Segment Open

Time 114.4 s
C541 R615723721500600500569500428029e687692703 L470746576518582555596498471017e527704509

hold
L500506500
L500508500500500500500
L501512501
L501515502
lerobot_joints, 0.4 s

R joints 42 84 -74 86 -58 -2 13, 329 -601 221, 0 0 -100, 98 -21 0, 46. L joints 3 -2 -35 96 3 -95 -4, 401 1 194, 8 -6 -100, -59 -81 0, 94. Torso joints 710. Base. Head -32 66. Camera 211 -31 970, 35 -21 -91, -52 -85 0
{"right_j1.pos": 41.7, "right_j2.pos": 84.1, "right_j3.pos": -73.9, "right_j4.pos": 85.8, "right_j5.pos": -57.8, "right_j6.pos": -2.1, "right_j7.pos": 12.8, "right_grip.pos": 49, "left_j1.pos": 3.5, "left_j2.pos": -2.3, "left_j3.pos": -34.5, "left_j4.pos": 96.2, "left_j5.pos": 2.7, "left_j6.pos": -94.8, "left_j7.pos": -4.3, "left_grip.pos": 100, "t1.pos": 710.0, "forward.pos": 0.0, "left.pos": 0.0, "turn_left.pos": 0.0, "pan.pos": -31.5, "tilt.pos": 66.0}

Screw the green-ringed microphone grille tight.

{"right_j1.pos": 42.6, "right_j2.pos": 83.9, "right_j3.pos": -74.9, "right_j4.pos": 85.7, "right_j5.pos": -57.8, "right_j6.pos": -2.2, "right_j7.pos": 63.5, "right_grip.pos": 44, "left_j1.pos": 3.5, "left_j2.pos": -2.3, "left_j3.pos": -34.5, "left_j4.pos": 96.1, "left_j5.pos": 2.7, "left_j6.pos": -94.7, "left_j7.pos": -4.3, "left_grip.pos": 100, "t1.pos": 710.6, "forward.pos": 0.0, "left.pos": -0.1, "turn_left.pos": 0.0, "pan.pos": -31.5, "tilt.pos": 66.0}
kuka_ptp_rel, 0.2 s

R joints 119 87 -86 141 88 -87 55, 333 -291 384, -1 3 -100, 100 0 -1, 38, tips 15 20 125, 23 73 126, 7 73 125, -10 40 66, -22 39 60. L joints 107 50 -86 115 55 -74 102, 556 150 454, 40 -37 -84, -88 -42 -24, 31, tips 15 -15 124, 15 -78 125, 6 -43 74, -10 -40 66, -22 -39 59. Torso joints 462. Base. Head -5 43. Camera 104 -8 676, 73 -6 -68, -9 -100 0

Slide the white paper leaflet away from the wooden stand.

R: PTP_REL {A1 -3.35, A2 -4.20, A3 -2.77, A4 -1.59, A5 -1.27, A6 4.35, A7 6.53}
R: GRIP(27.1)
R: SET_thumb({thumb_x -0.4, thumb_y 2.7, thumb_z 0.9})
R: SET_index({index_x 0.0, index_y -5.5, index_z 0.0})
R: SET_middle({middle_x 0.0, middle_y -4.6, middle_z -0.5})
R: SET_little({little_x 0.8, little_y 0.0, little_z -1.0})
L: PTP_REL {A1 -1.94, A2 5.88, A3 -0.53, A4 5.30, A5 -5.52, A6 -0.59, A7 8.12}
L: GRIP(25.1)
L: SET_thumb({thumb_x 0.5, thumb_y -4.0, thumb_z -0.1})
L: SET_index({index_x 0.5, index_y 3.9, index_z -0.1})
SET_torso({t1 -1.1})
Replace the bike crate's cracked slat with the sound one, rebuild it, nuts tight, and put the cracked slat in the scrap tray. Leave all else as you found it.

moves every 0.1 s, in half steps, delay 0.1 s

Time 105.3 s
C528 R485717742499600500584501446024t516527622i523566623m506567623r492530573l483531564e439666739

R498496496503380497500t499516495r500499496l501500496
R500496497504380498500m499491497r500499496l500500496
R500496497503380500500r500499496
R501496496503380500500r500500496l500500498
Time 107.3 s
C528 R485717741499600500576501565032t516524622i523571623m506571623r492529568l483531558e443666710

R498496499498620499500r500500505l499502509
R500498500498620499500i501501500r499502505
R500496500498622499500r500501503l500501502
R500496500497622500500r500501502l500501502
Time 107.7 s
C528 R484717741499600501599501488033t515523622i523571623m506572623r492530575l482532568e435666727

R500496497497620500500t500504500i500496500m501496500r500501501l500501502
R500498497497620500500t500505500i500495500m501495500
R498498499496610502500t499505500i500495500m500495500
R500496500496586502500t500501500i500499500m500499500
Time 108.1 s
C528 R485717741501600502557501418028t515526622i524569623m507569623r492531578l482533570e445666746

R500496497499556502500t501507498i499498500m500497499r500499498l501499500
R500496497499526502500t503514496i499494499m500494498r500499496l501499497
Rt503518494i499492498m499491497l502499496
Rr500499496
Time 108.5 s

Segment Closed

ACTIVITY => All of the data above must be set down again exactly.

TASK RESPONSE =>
Time 114.4 s
C541 R615723721500600500569500428029e687692703 L470746576518582555596498471017e527704509

hold
L500506500
L500508500500500500500
L501512501
L501515502
lerobot_joints, 0.4 s

R joints 42 84 -74 86 -58 -2 13, 329 -601 221, 0 0 -100, 98 -21 0, 46. L joints 3 -2 -35 96 3 -95 -4, 401 1 194, 8 -6 -100, -59 -81 0, 94. Torso joints 710. Base. Head -32 66. Camera 211 -31 970, 35 -21 -91, -52 -85 0
{"right_j1.pos": 41.7, "right_j2.pos": 84.1, "right_j3.pos": -73.9, "right_j4.pos": 85.8, "right_j5.pos": -57.8, "right_j6.pos": -2.1, "right_j7.pos": 12.8, "right_grip.pos": 49, "left_j1.pos": 3.5, "left_j2.pos": -2.3, "left_j3.pos": -34.5, "left_j4.pos": 96.2, "left_j5.pos": 2.7, "left_j6.pos": -94.8, "left_j7.pos": -4.3, "left_grip.pos": 100, "t1.pos": 710.0, "forward.pos": 0.0, "left.pos": 0.0, "turn_left.pos": 0.0, "pan.pos": -31.5, "tilt.pos": 66.0}

Screw the green-ringed microphone grille tight.

{"right_j1.pos": 42.6, "right_j2.pos": 83.9, "right_j3.pos": -74.9, "right_j4.pos": 85.7, "right_j5.pos": -57.8, "right_j6.pos": -2.2, "right_j7.pos": 63.5, "right_grip.pos": 44, "left_j1.pos": 3.5, "left_j2.pos": -2.3, "left_j3.pos": -34.5, "left_j4.pos": 96.1, "left_j5.pos": 2.7, "left_j6.pos": -94.7, "left_j7.pos": -4.3, "left_grip.pos": 100, "t1.pos": 710.6, "forward.pos": 0.0, "left.pos": -0.1, "turn_left.pos": 0.0, "pan.pos": -31.5, "tilt.pos": 66.0}
kuka_ptp_rel, 0.2 s

R joints 119 87 -86 141 88 -87 55, 333 -291 384, -1 3 -100, 100 0 -1, 38, tips 15 20 125, 23 73 126, 7 73 125, -10 40 66, -22 39 60. L joints 107 50 -86 115 55 -74 102, 556 150 454, 40 -37 -84, -88 -42 -24, 31, tips 15 -15 124, 15 -78 125, 6 -43 74, -10 -40 66, -22 -39 59. Torso joints 462. Base. Head -5 43. Camera 104 -8 676, 73 -6 -68, -9 -100 0

Slide the white paper leaflet away from the wooden stand.

R: PTP_REL {A1 -3.35, A2 -4.20, A3 -2.77, A4 -1.59, A5 -1.27, A6 4.35, A7 6.53}
R: GRIP(27.1)
R: SET_thumb({thumb_x -0.4, thumb_y 2.7, thumb_z 0.9})
R: SET_index({index_x 0.0, index_y -5.5, index_z 0.0})
R: SET_middle({middle_x 0.0, middle_y -4.6, middle_z -0.5})
R: SET_little({little_x 0.8, little_y 0.0, little_z -1.0})
L: PTP_REL {A1 -1.94, A2 5.88, A3 -0.53, A4 5.30, A5 -5.52, A6 -0.59, A7 8.12}
L: GRIP(25.1)
L: SET_thumb({thumb_x 0.5, thumb_y -4.0, thumb_z -0.1})
L: SET_index({index_x 0.5, index_y 3.9, index_z -0.1})
SET_torso({t1 -1.1})
Replace the bike crate's cracked slat with the sound one, rebuild it, nuts tight, and put the cracked slat in the scrap tray. Leave all else as you found it.

moves every 0.1 s, in half steps, delay 0.1 s

Time 105.3 s
C528 R485717742499600500584501446024t516527622i523566623m506567623r492530573l483531564e439666739

R498496496503380497500t499516495r500499496l501500496
R500496497504380498500m499491497r500499496l500500496
R500496497503380500500r500499496
R501496496503380500500r500500496l500500498
Time 107.3 s
C528 R485717741499600500576501565032t516524622i523571623m506571623r492529568l483531558e443666710

R498496499498620499500r500500505l499502509
R500498500498620499500i501501500r499502505
R500496500498622499500r500501503l500501502
R500496500497622500500r500501502l500501502
Time 107.7 s
C528 R484717741499600501599501488033t515523622i523571623m506572623r492530575l482532568e435666727

R500496497497620500500t500504500i500496500m501496500r500501501l500501502
R500498497497620500500t500505500i500495500m501495500
R498498499496610502500t499505500i500495500m500495500
R500496500496586502500t500501500i500499500m500499500
Time 108.1 s
C528 R485717741501600502557501418028t515526622i524569623m507569623r492531578l482533570e445666746

R500496497499556502500t501507498i499498500m500497499r500499498l501499500
R500496497499526502500t503514496i499494499m500494498r500499496l501499497
Rt503518494i499492498m499491497l502499496
Rr500499496
Time 108.5 s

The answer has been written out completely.